MR. STARNES: We had one and I didn't trust that dog to turn away from him. He
would nip at you no matter what. Especially if it was a full moon.
MR. HUNNICUTT: Really?
MR. STARNES: He would definitely be aggressive.
MR. HUNNICUTT: I have the same feeling, every one of those dogs I ever saw I
didn't trust. I worked with a guy that had one. He said that's the gentlest dog, all that
dog wanted to do was chase groundhogs. The groundhog would get in the hole and
that groundhog would eat his face up. He'd stick down and he'd come back.

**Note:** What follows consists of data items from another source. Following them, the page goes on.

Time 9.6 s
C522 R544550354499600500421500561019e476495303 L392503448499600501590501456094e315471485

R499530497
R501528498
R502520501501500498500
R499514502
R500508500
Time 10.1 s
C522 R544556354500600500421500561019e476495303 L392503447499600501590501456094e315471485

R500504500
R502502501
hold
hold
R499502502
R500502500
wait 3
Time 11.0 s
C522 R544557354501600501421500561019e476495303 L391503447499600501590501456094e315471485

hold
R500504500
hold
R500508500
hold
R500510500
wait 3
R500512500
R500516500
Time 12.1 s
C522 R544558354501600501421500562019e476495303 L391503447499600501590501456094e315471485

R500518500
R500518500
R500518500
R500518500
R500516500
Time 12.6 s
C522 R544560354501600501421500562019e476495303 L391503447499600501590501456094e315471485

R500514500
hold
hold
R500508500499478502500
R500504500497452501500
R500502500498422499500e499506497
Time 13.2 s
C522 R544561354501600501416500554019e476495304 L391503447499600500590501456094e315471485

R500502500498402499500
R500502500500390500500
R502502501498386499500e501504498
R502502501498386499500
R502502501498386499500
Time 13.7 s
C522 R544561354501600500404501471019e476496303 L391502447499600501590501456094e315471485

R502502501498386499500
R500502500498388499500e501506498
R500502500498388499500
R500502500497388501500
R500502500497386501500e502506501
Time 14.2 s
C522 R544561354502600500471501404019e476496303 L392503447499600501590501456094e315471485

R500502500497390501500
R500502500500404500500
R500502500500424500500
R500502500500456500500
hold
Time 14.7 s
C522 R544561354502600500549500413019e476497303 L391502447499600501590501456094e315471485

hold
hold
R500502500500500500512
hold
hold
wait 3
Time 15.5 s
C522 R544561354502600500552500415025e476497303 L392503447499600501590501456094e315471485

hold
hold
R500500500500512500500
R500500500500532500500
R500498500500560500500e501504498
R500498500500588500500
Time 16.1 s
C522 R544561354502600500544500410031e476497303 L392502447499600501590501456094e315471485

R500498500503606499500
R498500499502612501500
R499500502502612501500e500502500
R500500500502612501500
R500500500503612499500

Sometimes he'd get it out of there.
MR. STARNES: Yep.
MR. HUNNICUTT: If it did, it was dead. But other than that, he come back with a
bloody face. He said he never bothered a human whatsoever.
MR. STARNES: Yep.
MR. HUNNICUTT: But I've seen others that, I'm like you, I wouldn't trust them as far
as I could throw them.
MR. STARNES: Yep. We had a lot, it's a foreign dog, I want to think he was from
Brazil or England. I can't remember the breed right off hand. You had the malamute,
which looks almost like a shepherd but a different color.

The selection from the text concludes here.